EU trade rules help maintain Big Tech’s monopoly - new study

03.04.2023

The same EU that is advancing new laws governing the digital economy is simultaneously promoting a digital trade policy that contradicts, and would severely constrain, public interest policymaking in the EU and beyond according to new research launched today.

“EU Digital Trade Rules: Undermining attempts to Rein in Big Tech” is commissioned by The Left in the European Parliament and authored by independent researcher Deborah James, Director of International Programs at the Center for Economic and Policy Research. 

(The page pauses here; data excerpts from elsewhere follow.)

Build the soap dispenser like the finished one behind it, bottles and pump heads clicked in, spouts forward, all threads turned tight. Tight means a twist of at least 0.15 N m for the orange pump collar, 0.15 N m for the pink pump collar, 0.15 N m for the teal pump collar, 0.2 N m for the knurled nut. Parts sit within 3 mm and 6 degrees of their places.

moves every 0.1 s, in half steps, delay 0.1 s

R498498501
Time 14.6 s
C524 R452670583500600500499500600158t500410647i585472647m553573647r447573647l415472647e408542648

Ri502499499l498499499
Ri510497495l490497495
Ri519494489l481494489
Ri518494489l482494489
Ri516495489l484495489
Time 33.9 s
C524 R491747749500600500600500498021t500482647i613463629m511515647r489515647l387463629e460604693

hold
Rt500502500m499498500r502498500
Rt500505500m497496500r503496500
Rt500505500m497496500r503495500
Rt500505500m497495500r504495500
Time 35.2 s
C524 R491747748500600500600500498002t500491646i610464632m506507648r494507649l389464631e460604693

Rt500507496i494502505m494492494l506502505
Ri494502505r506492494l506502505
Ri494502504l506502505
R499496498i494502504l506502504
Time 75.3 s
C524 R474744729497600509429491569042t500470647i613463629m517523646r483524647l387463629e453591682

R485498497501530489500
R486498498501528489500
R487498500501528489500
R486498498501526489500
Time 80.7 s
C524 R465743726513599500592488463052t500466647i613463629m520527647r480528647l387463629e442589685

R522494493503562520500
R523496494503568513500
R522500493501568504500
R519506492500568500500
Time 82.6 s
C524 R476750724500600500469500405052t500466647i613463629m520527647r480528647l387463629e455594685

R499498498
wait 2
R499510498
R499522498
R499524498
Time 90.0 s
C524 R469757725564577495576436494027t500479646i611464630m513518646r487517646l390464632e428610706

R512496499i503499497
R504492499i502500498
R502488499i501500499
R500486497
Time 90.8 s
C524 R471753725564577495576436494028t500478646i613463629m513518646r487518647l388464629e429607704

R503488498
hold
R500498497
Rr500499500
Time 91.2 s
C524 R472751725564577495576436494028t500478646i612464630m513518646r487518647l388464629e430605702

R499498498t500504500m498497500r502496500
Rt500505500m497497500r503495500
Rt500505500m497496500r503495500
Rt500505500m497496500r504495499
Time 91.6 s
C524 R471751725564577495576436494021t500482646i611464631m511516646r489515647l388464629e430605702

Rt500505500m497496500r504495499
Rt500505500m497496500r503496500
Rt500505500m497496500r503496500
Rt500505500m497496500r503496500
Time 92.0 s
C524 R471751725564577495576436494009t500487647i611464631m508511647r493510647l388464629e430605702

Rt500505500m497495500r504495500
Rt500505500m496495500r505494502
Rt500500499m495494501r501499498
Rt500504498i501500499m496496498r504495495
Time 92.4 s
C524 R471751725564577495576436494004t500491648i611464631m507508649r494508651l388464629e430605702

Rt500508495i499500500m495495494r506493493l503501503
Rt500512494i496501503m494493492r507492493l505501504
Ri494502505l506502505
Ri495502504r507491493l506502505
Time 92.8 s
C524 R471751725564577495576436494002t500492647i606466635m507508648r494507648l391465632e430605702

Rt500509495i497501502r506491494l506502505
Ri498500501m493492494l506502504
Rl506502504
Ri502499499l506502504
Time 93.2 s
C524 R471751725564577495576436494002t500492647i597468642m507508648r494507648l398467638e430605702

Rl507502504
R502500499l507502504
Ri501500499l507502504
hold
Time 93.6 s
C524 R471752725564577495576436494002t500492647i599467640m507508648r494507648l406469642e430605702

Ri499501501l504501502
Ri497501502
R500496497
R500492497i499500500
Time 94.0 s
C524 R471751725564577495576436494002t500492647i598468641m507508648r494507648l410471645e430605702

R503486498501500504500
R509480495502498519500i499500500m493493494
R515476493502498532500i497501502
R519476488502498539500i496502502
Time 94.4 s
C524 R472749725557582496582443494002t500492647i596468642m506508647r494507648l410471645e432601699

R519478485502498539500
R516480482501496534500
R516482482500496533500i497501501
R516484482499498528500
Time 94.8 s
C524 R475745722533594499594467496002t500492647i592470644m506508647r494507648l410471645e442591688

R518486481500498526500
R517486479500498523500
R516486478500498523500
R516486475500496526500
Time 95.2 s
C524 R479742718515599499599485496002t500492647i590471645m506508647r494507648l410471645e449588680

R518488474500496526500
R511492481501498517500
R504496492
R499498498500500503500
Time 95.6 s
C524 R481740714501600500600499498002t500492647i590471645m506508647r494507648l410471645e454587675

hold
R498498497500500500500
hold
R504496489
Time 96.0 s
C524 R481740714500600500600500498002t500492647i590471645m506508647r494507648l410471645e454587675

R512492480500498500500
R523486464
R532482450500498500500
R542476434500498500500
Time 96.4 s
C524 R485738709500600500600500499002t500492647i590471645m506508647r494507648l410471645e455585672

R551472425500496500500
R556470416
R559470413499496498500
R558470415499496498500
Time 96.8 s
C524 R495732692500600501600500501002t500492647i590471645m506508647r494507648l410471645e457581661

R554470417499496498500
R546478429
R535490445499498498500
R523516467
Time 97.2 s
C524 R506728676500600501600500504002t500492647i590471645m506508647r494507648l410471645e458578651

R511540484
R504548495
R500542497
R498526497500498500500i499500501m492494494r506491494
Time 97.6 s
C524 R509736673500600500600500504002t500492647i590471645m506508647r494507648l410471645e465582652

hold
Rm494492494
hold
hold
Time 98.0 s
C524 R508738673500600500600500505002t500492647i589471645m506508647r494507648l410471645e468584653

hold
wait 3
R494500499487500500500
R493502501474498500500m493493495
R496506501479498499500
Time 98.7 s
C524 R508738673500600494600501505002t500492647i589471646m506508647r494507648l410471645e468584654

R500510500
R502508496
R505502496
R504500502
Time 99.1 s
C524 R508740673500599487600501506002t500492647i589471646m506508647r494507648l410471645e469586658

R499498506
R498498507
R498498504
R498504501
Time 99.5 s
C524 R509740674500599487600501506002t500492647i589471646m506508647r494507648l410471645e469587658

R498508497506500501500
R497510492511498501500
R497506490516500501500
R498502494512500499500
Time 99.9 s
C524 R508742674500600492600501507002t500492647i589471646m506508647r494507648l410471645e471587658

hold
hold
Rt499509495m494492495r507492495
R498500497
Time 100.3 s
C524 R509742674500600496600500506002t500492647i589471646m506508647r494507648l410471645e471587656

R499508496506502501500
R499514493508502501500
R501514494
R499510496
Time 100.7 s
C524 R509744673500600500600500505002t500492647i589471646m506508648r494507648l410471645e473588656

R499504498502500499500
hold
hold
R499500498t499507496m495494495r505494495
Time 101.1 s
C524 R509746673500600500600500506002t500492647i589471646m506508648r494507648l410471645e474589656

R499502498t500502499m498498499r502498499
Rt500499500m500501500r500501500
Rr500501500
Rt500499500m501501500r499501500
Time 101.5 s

This study shows how Big Tech corporations are working to constrain the ability of the EU’s democratic bodies to regulate their activities in the public interest through “trade” agreements, which are binding and permanent. This research analyses the most dangerous clauses included in the EU digital trade agenda, such as “free” flow of data, bans on data localisation and non-disclosure of source code. It identifies ten reasons why it will be harmful for European society, Europe’s Green Agenda and democracy at large.

Key data:

  • Big Tech pays the least taxes and is the least regulated. Digital trade rules will undercut the EU’s ability to tax tech giants
  • EU digital trade policies put handcuffs on governments’ capacity to regulate Big Tech
  • EU’s digital trade rules will threaten EU’s regulations of artificial intelligence and data usage 
  • EU digital trade will widen the power of Big Tech over platform workers 
  • Digital trade policy will hamper the EU’s digital industrialisation and SMEs

Helmut Scholz, MEP (Die Linke, Germany) comments on the study: “Is the EU Commission really serious about controlling BigTech in the interests of citizens? Does the Commission deliver on the urgent need to establish accountability for artificial intelligence? At a moment when we are seeing the need for artificial intelligence accountability, the EU’s digital trade proposal agenda could limit government actions to hold tech giants accountable”.  

Emmanuel Maurel, MEP (La France Insoumise, France): “With its digital trade proposals, the European Commission is putting once again corporate profits over consumers’ protection.  EU digital trade policy will shield US and Chinese tech giants from necessary regulation in Europe and worldwide. EU trade agreements will derail the advances we have made with the Digital Services Act, the Digital Markets Data Act and the Artificial Intelligence Act.”